Lord Kṛṣṇa’s Explanation of the Vedic Path

There are persons who are unfit for all three of the forms of yogakarma, jñāna and bhakti. They are inimical to Lord Kṛṣṇa, attached to sense gratification, and are dominated by fruitive activities aimed at fulfillment of material desires. This chapter describes their faults in terms of place, time, substance and beneficiary of actions.

For those who are perfect in knowledge and devotion to the Lord, there are no materially good qualities or faults. But for a candidate endeavoring on the platform of karma to achieve cessation of material life, execution of regular and special fruitive duties is good and the failure to execute such is evil. That which counteracts sinful reaction is also good for him.

For one on the platform of knowledge in the pure mode of goodness and for one on the platform of devotion, the proper actions are, respectively, cultivation of knowledge and practice of devotional service consisting of hearing, chanting and so forth. For both, everything detrimental to their proper actions is bad. But for persons who are not candidates for transcendental advancement or who are not perfected souls, namely those who are completely inimical to spiritual life and are devoted exclusively to fruitive work for fulfillment of lusty desires, there are numerous considerations of purity and impurity and auspiciousness and inauspiciousness. These are to be made in terms of one’s body, the place of activity, the time, the objects utilized, the performer, the mantras chanted and the particular activity.

In actuality, virtue and fault are not absolute but are relative to one’s particular platform of advancement.

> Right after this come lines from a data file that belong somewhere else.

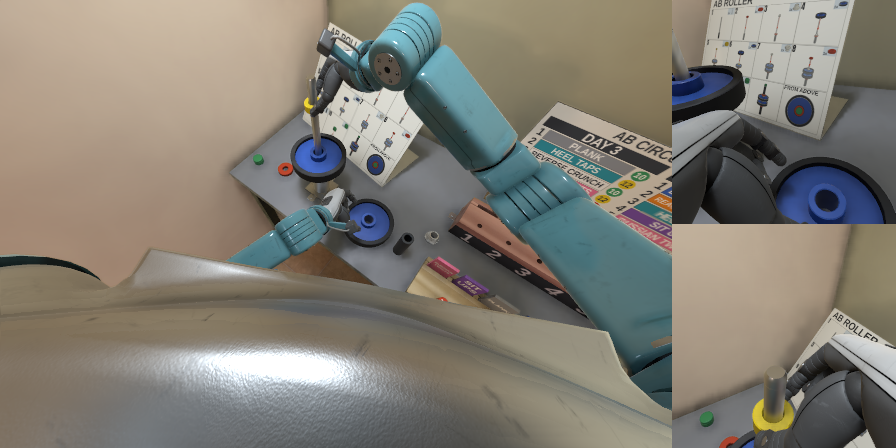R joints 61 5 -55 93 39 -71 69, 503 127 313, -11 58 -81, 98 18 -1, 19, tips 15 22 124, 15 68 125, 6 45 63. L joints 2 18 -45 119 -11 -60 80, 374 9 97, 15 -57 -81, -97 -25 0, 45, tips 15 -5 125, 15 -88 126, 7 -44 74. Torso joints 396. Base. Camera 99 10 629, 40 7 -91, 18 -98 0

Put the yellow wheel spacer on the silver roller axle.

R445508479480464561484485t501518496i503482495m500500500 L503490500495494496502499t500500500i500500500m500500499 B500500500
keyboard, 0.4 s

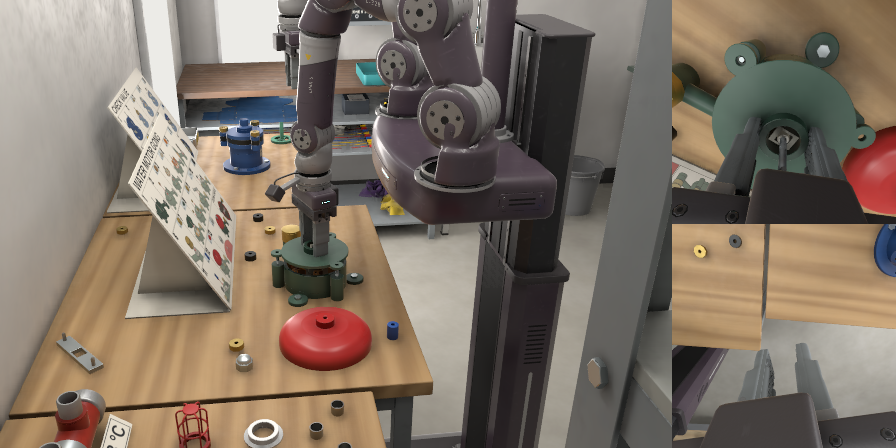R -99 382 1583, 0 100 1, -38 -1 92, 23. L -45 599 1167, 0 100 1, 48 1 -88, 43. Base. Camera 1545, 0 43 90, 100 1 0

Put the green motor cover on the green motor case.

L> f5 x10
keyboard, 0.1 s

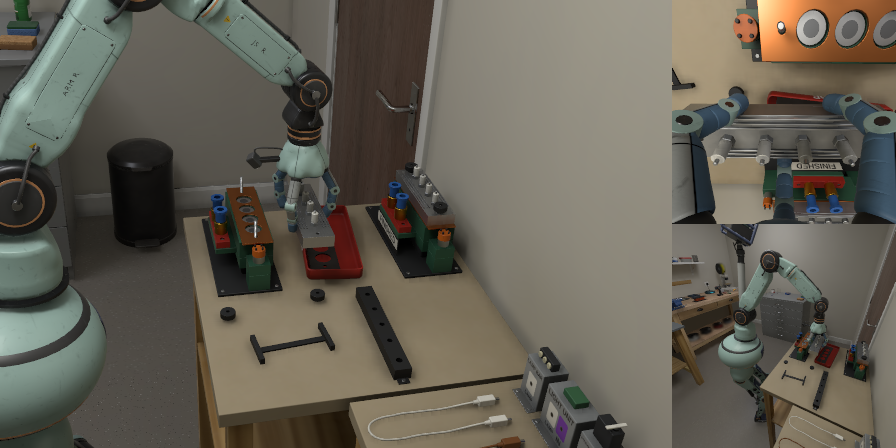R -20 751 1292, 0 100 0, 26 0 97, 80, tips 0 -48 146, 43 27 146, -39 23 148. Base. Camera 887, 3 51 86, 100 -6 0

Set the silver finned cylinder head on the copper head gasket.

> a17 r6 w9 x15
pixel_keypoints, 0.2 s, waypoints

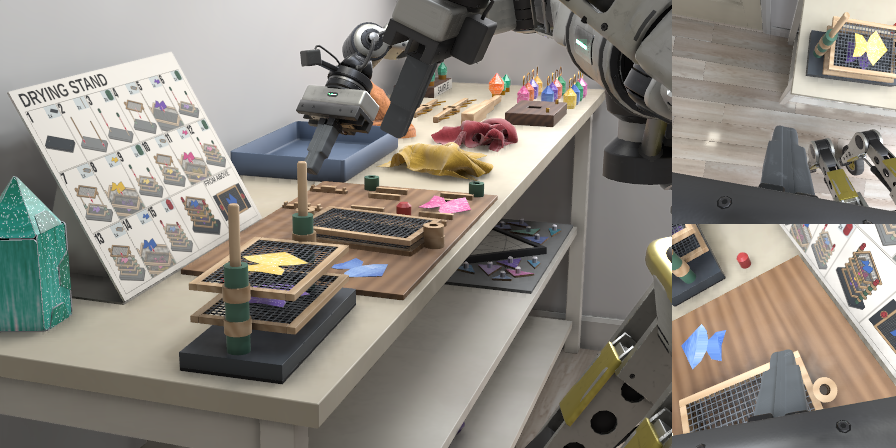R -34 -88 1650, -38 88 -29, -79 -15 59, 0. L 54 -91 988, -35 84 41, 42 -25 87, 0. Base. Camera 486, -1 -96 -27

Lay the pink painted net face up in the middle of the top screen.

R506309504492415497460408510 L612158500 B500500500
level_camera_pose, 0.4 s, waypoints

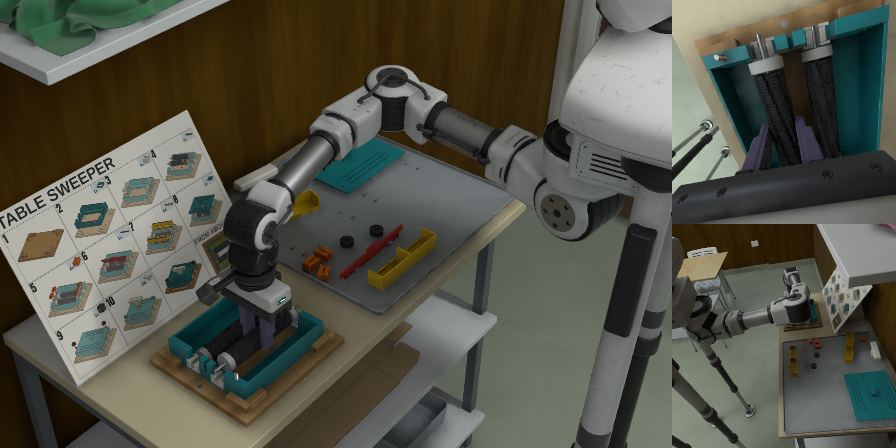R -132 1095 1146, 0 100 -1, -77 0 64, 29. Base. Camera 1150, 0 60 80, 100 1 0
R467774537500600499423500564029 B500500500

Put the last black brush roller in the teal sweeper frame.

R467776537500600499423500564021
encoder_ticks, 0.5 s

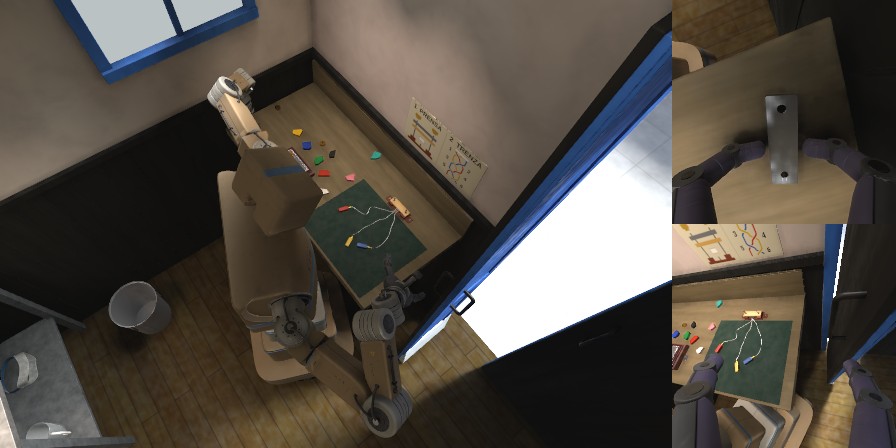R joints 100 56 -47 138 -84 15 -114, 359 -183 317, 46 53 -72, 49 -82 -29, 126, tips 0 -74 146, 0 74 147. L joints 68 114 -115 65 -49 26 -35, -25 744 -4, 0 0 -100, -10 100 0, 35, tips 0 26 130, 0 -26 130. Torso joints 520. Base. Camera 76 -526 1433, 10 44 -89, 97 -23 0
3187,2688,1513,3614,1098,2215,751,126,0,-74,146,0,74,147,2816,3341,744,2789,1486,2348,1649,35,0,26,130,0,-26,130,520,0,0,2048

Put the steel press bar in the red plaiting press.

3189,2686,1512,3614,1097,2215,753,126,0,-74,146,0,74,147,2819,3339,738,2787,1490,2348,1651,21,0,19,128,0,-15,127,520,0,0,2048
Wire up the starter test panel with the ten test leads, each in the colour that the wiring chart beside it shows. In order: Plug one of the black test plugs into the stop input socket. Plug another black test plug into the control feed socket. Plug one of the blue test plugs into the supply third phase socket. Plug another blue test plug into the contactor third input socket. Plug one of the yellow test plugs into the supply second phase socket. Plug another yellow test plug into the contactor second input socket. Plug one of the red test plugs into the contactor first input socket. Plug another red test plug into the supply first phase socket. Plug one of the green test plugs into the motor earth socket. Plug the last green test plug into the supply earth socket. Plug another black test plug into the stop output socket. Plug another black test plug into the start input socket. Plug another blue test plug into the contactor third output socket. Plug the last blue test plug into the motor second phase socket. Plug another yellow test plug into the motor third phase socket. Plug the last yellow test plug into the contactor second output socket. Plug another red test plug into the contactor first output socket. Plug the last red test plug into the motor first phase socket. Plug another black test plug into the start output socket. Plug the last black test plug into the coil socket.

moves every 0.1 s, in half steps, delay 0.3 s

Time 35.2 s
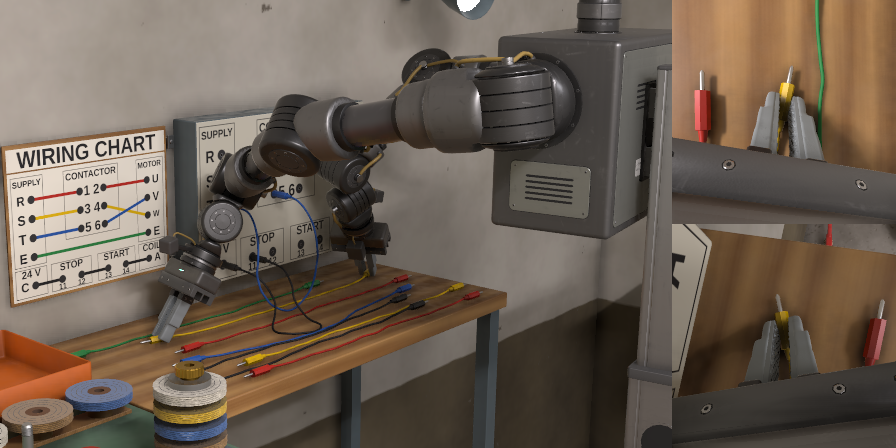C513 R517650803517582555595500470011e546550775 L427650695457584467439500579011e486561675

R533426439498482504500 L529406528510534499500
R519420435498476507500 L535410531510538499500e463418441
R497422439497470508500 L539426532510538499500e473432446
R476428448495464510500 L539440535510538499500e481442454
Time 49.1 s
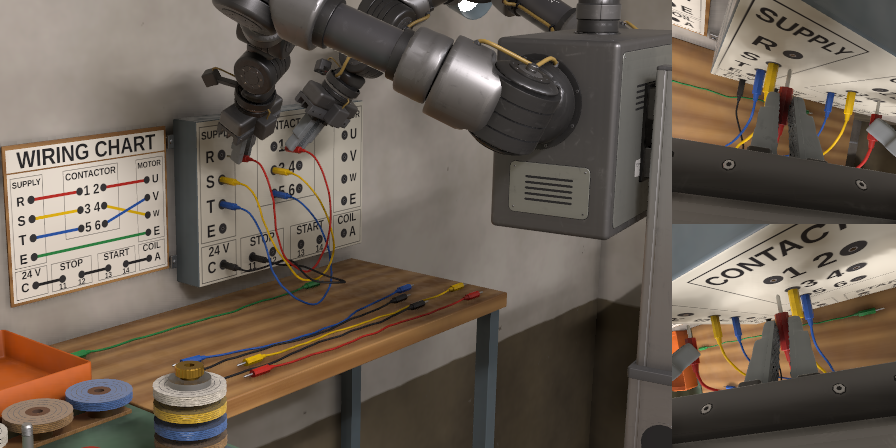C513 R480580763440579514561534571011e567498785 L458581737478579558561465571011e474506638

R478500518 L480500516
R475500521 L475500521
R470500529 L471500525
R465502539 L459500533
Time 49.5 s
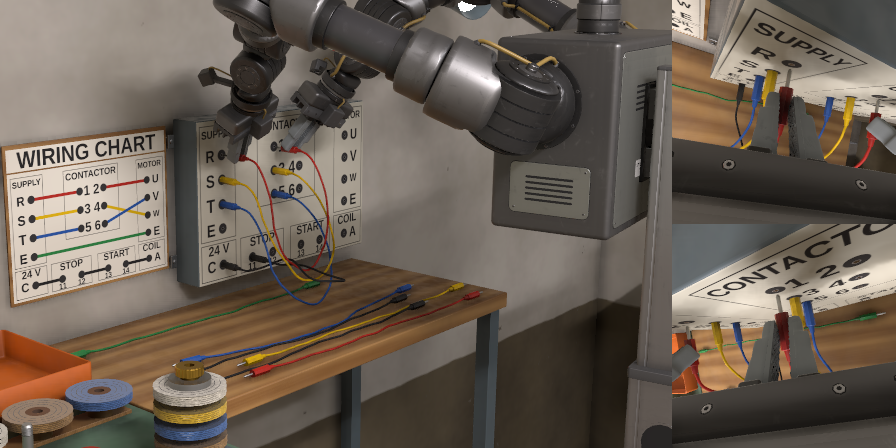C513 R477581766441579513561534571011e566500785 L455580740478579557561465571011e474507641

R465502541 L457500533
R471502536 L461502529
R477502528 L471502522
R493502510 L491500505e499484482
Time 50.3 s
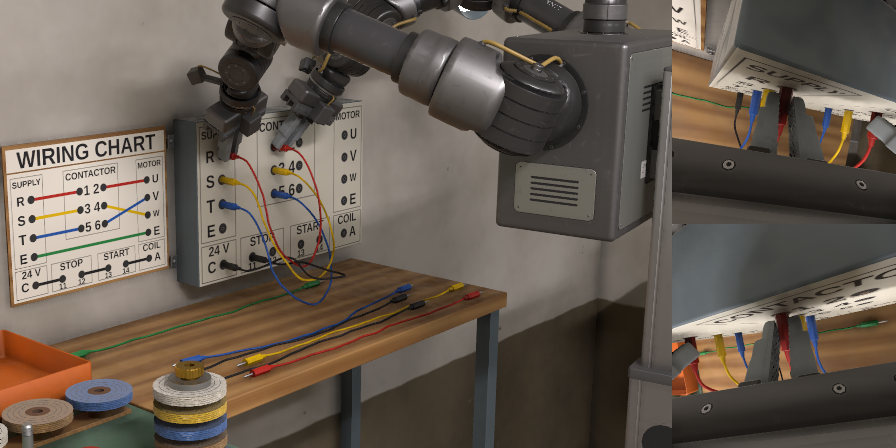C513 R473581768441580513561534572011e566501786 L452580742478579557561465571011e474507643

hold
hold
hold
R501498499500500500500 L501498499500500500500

Remaining fixed in the type of discrimination suitable to one’s level of advancement is good, and anything else is bad. This is the basic understanding of virtue and fault. Even among objects belonging to the same category, there are different considerations of their purity or impurity in relation to performance of religious duties, worldly transactions, and the maintenance of one’s life. These distinctions are described in various scriptures.

The doctrine of varṇāśrama codifies precepts of bodily purity and impurity. With respect to place, purity and impurity are distinguished by such facts as the presence of black deer. In connection with time, there are distinctions of purity and impurity either in terms of the time itself or in terms of its specific relation with various objects. In connection with physical substances, distinctions of purity and impurity are made in terms of sanctification of objects and words and by such activities as bathing, giving charity, performing austere penances and remembering the Supreme Lord. There are also distinctions of the purity and impurity of the performers of actions. When one’s knowledge of mantras is received from the lips of the bona fide spiritual master, one’s mantra is considered pure, and one’s work is purified by offering it unto the Supreme Personality of Godhead. If the six factors of place, time and so forth are purified, then there is dharma, or virtue, but otherwise there is adharma, or fault.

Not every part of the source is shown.